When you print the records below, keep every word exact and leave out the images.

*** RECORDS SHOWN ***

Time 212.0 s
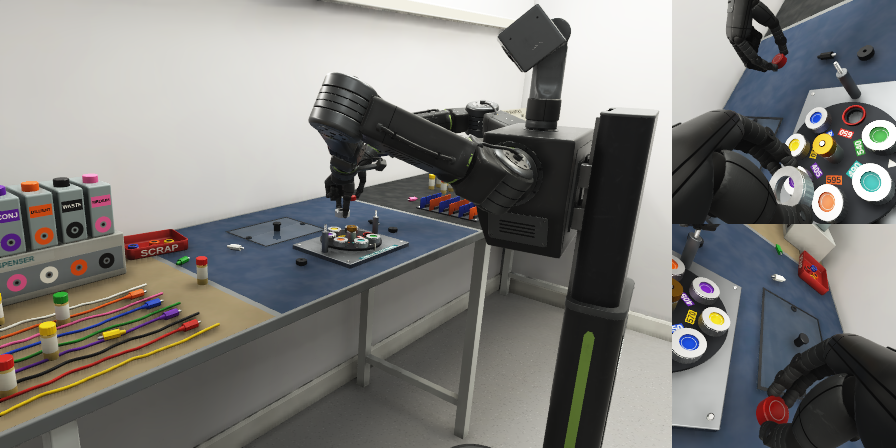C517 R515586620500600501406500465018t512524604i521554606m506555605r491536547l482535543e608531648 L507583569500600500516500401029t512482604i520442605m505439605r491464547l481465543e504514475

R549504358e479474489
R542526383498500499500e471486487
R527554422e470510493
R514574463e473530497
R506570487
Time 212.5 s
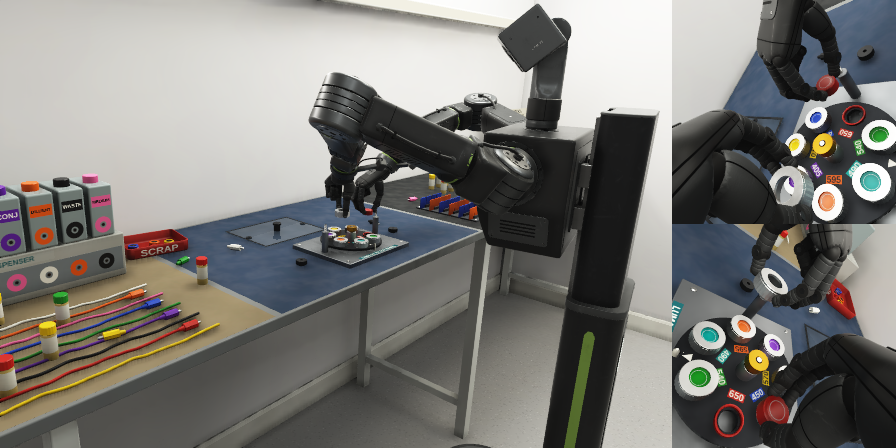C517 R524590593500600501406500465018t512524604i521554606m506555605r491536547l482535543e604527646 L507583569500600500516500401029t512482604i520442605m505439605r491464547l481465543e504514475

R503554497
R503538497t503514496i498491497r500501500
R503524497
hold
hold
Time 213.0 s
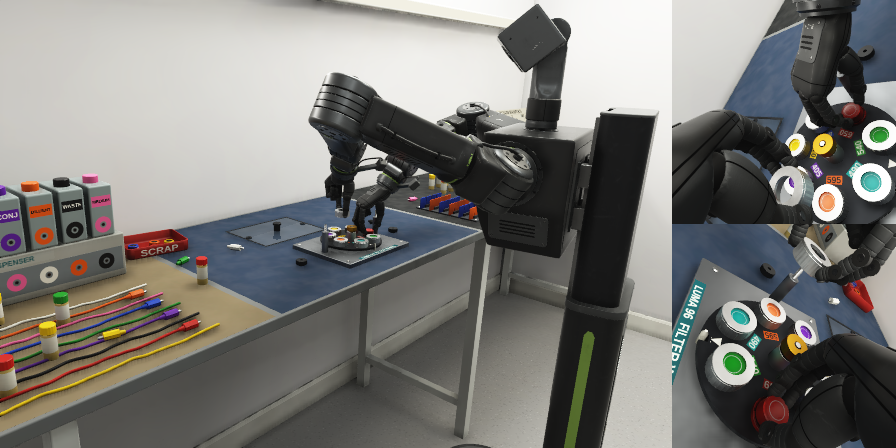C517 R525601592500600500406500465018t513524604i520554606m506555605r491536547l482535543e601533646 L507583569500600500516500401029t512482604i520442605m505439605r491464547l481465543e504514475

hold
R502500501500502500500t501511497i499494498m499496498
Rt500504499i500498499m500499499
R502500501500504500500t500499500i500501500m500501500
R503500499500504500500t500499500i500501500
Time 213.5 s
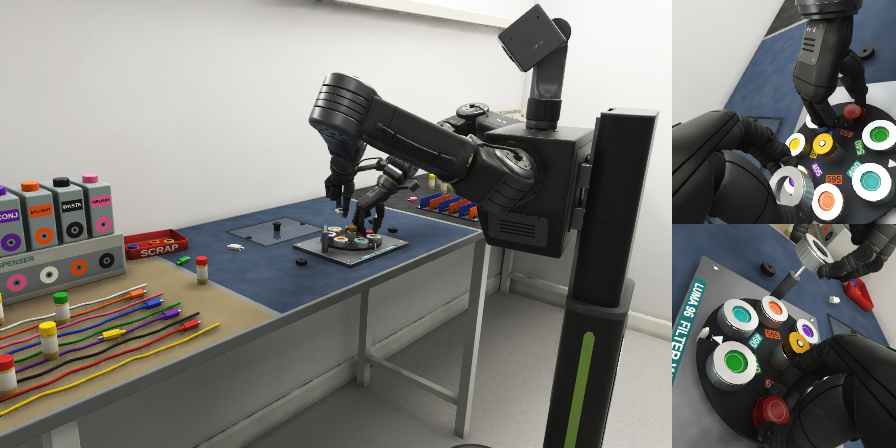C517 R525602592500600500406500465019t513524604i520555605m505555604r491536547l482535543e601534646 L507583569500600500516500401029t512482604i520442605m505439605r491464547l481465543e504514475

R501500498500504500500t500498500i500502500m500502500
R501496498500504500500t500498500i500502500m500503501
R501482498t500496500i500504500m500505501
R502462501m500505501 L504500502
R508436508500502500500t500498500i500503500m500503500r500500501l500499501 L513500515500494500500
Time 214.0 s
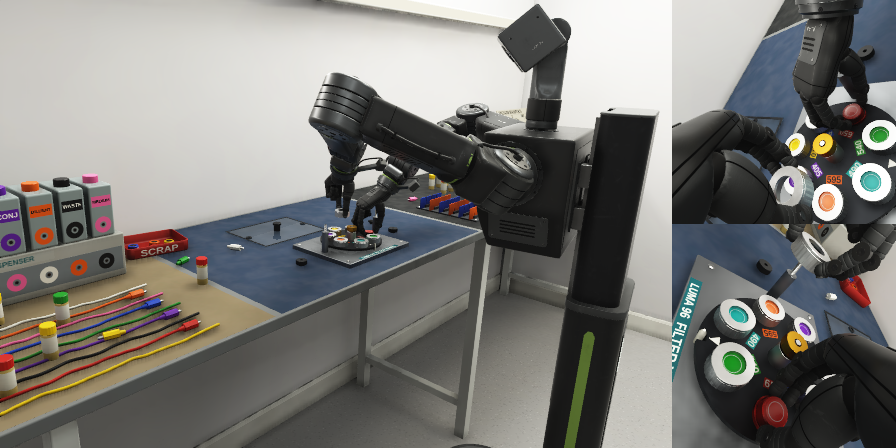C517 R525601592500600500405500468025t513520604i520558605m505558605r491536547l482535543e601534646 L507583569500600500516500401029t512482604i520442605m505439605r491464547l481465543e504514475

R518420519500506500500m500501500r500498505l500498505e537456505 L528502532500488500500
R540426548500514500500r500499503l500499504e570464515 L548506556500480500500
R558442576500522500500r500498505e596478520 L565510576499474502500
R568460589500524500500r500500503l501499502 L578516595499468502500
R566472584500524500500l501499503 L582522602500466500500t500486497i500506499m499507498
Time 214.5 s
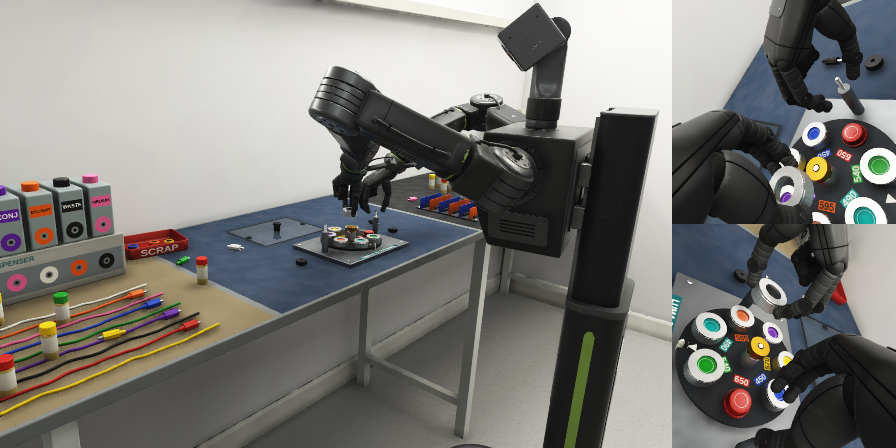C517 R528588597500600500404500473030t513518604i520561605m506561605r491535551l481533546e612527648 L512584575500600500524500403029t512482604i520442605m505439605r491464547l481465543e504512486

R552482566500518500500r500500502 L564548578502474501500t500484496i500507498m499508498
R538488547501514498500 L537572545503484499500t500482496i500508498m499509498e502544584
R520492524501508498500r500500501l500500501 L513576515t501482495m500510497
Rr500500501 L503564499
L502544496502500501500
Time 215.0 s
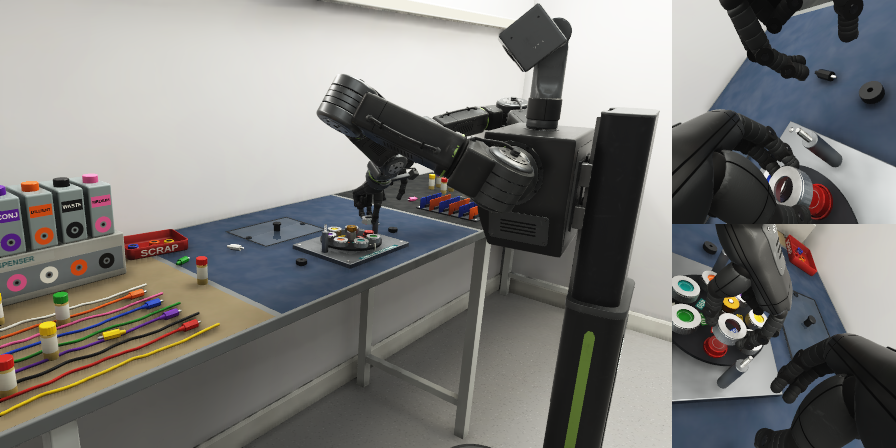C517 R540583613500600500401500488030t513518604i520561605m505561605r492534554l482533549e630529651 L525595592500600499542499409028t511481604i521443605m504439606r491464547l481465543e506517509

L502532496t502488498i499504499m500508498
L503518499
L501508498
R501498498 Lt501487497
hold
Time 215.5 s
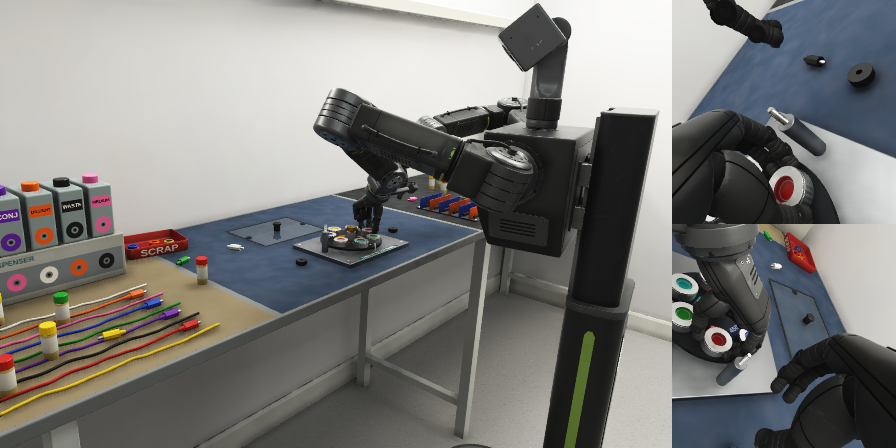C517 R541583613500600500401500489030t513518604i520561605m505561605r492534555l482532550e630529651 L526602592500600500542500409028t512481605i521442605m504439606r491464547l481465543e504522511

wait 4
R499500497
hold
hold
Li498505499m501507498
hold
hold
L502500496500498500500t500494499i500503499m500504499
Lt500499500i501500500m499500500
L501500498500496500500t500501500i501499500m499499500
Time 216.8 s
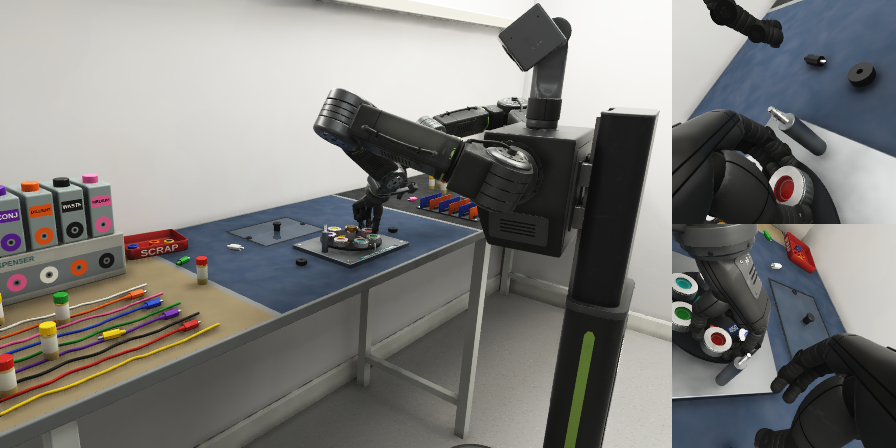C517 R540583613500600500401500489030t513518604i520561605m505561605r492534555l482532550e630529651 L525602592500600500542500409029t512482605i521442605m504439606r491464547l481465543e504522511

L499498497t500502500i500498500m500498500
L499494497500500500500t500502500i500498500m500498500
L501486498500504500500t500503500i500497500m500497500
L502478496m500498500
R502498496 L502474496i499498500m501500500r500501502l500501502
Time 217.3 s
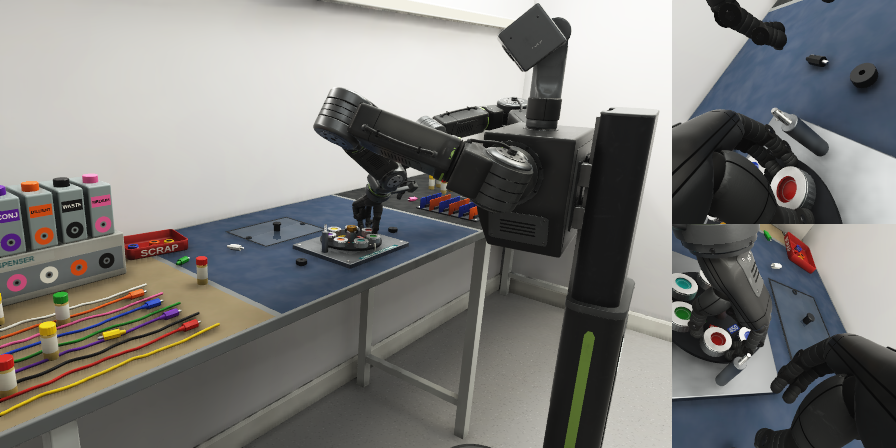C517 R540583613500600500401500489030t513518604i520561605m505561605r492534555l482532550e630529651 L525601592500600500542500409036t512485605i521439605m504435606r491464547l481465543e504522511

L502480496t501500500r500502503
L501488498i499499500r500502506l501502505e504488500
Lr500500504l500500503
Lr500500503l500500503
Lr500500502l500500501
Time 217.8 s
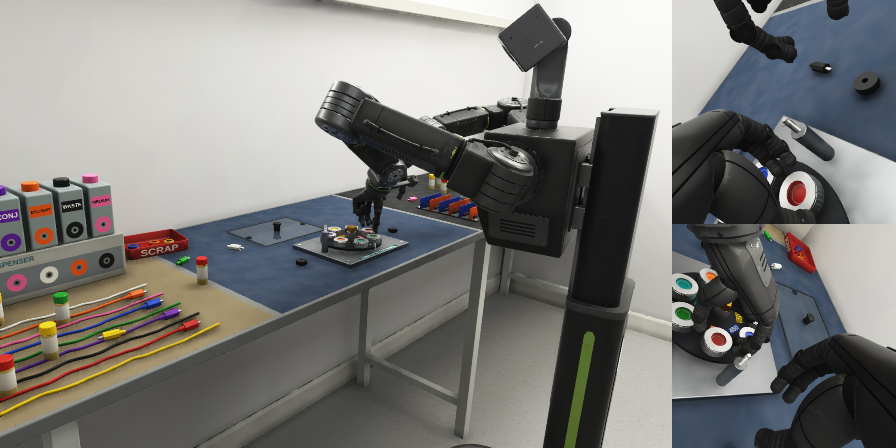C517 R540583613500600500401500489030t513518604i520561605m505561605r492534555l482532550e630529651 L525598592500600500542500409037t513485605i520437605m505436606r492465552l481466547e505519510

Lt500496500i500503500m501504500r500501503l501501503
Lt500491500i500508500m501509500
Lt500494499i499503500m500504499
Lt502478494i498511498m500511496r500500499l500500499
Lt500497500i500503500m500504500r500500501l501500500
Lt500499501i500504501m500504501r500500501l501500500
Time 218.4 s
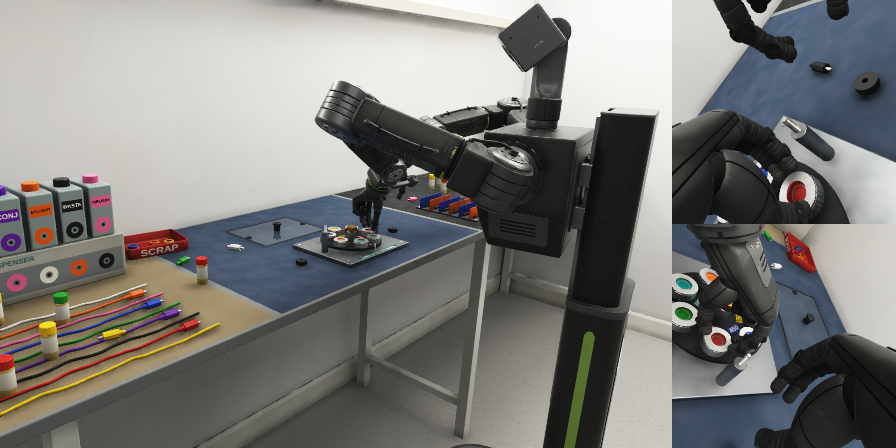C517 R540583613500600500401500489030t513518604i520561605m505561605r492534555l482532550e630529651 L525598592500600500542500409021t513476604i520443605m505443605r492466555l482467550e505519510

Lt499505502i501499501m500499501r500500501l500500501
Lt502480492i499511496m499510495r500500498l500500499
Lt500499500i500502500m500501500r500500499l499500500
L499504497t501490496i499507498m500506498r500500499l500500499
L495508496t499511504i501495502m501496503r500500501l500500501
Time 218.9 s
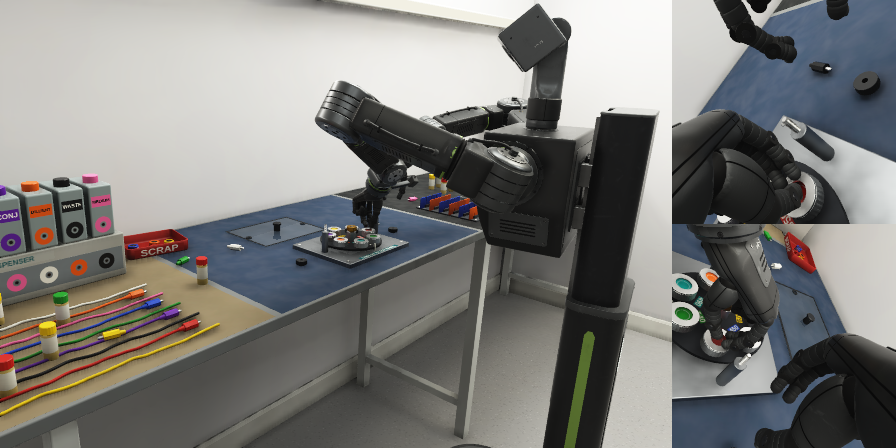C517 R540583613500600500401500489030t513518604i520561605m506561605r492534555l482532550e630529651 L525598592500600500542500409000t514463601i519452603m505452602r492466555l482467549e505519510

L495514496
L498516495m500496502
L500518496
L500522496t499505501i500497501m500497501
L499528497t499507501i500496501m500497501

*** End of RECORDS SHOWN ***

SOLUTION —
Time 212.0 s
C517 R515586620500600501406500465018t512524604i521554606m506555605r491536547l482535543e608531648 L507583569500600500516500401029t512482604i520442605m505439605r491464547l481465543e504514475

R549504358e479474489
R542526383498500499500e471486487
R527554422e470510493
R514574463e473530497
R506570487
Time 212.5 s
C517 R524590593500600501406500465018t512524604i521554606m506555605r491536547l482535543e604527646 L507583569500600500516500401029t512482604i520442605m505439605r491464547l481465543e504514475

R503554497
R503538497t503514496i498491497r500501500
R503524497
hold
hold
Time 213.0 s
C517 R525601592500600500406500465018t513524604i520554606m506555605r491536547l482535543e601533646 L507583569500600500516500401029t512482604i520442605m505439605r491464547l481465543e504514475

hold
R502500501500502500500t501511497i499494498m499496498
Rt500504499i500498499m500499499
R502500501500504500500t500499500i500501500m500501500
R503500499500504500500t500499500i500501500
Time 213.5 s
C517 R525602592500600500406500465019t513524604i520555605m505555604r491536547l482535543e601534646 L507583569500600500516500401029t512482604i520442605m505439605r491464547l481465543e504514475

R501500498500504500500t500498500i500502500m500502500
R501496498500504500500t500498500i500502500m500503501
R501482498t500496500i500504500m500505501
R502462501m500505501 L504500502
R508436508500502500500t500498500i500503500m500503500r500500501l500499501 L513500515500494500500
Time 214.0 s
C517 R525601592500600500405500468025t513520604i520558605m505558605r491536547l482535543e601534646 L507583569500600500516500401029t512482604i520442605m505439605r491464547l481465543e504514475

R518420519500506500500m500501500r500498505l500498505e537456505 L528502532500488500500
R540426548500514500500r500499503l500499504e570464515 L548506556500480500500
R558442576500522500500r500498505e596478520 L565510576499474502500
R568460589500524500500r500500503l501499502 L578516595499468502500
R566472584500524500500l501499503 L582522602500466500500t500486497i500506499m499507498
Time 214.5 s
C517 R528588597500600500404500473030t513518604i520561605m506561605r491535551l481533546e612527648 L512584575500600500524500403029t512482604i520442605m505439605r491464547l481465543e504512486

R552482566500518500500r500500502 L564548578502474501500t500484496i500507498m499508498
R538488547501514498500 L537572545503484499500t500482496i500508498m499509498e502544584
R520492524501508498500r500500501l500500501 L513576515t501482495m500510497
Rr500500501 L503564499
L502544496502500501500
Time 215.0 s
C517 R540583613500600500401500488030t513518604i520561605m505561605r492534554l482533549e630529651 L525595592500600499542499409028t511481604i521443605m504439606r491464547l481465543e506517509

L502532496t502488498i499504499m500508498
L503518499
L501508498
R501498498 Lt501487497
hold
Time 215.5 s
C517 R541583613500600500401500489030t513518604i520561605m505561605r492534555l482532550e630529651 L526602592500600500542500409028t512481605i521442605m504439606r491464547l481465543e504522511

wait 4
R499500497
hold
hold
Li498505499m501507498
hold
hold
L502500496500498500500t500494499i500503499m500504499
Lt500499500i501500500m499500500
L501500498500496500500t500501500i501499500m499499500
Time 216.8 s
C517 R540583613500600500401500489030t513518604i520561605m505561605r492534555l482532550e630529651 L525602592500600500542500409029t512482605i521442605m504439606r491464547l481465543e504522511

L499498497t500502500i500498500m500498500
L499494497500500500500t500502500i500498500m500498500
L501486498500504500500t500503500i500497500m500497500
L502478496m500498500
R502498496 L502474496i499498500m501500500r500501502l500501502
Time 217.3 s
C517 R540583613500600500401500489030t513518604i520561605m505561605r492534555l482532550e630529651 L525601592500600500542500409036t512485605i521439605m504435606r491464547l481465543e504522511

L502480496t501500500r500502503
L501488498i499499500r500502506l501502505e504488500
Lr500500504l500500503
Lr500500503l500500503
Lr500500502l500500501
Time 217.8 s
C517 R540583613500600500401500489030t513518604i520561605m505561605r492534555l482532550e630529651 L525598592500600500542500409037t513485605i520437605m505436606r492465552l481466547e505519510

Lt500496500i500503500m501504500r500501503l501501503
Lt500491500i500508500m501509500
Lt500494499i499503500m500504499
Lt502478494i498511498m500511496r500500499l500500499
Lt500497500i500503500m500504500r500500501l501500500
Lt500499501i500504501m500504501r500500501l501500500
Time 218.4 s
C517 R540583613500600500401500489030t513518604i520561605m505561605r492534555l482532550e630529651 L525598592500600500542500409021t513476604i520443605m505443605r492466555l482467550e505519510

Lt499505502i501499501m500499501r500500501l500500501
Lt502480492i499511496m499510495r500500498l500500499
Lt500499500i500502500m500501500r500500499l499500500
L499504497t501490496i499507498m500506498r500500499l500500499
L495508496t499511504i501495502m501496503r500500501l500500501
Time 218.9 s
C517 R540583613500600500401500489030t513518604i520561605m506561605r492534555l482532550e630529651 L525598592500600500542500409000t514463601i519452603m505452602r492466555l482467549e505519510

L495514496
L498516495m500496502
L500518496
L500522496t499505501i500497501m500497501
L499528497t499507501i500496501m500497501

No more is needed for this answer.